Furthermore, Defendant B did not lend KRW 4 million to E on August 2, 2002.
E fully repaid the above 7 million won, Defendant A lent 4,540,000 won to a person who is not a face-to-face loan but a face-to-face loan (Evidence No. 28) and was not repaid, and submitted to civil procedure by forging the loan certificate (Evidence No. 28).
The above loan certificate is different from the loan certificate (Evidence No. 25 of the evidence record) kept by E, and is written by another written body.
There is no credibility in light of the fact that the book book that seems consistent with the Defendants’ assertion is highly likely to be altered by Defendant A.
Therefore, the judgment of the court below which acquitted each of the facts charged of this case is erroneous in misconception of facts.

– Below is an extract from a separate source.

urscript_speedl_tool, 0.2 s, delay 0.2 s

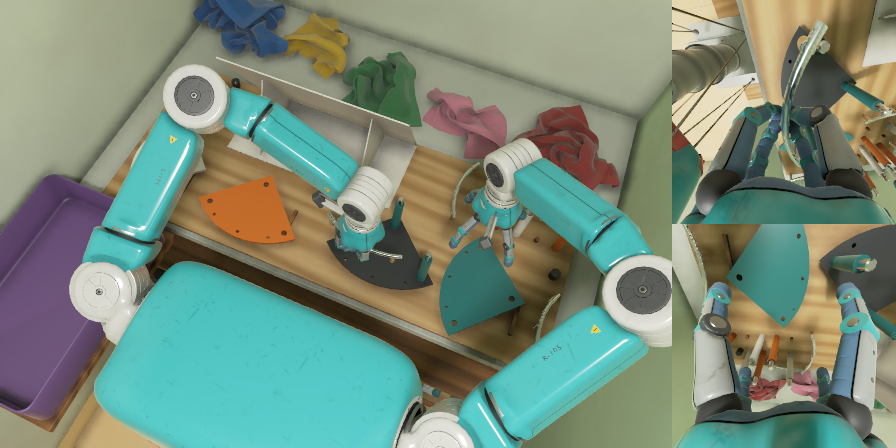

2. The following circumstances cited by the court below in light of the facts and records revealed by the court below, i.e., (1) 50,000 won (the principal amount of KRW 4,700,000) paid by the F on behalf of E around August 1, 2006, when considering the entries in the book, i.e., the principal amount of KRW 4,540,000,000 (the principal amount of KRW 3.80,000,000) that Defendant B lent to E around August 1, 2002, not the principal amount of KRW 4,50,000,00,000, the principal amount of the loan, which Defendant B lent to E, is difficult to view that the loan certificate submitted by Defendant A in a civil lawsuit, and the seal affixed to E is recognized by the E (E). However, it is difficult to believe that Defendant A had the same reason in light of the fact that the loan certificate was forged, and the above assertion was insufficient.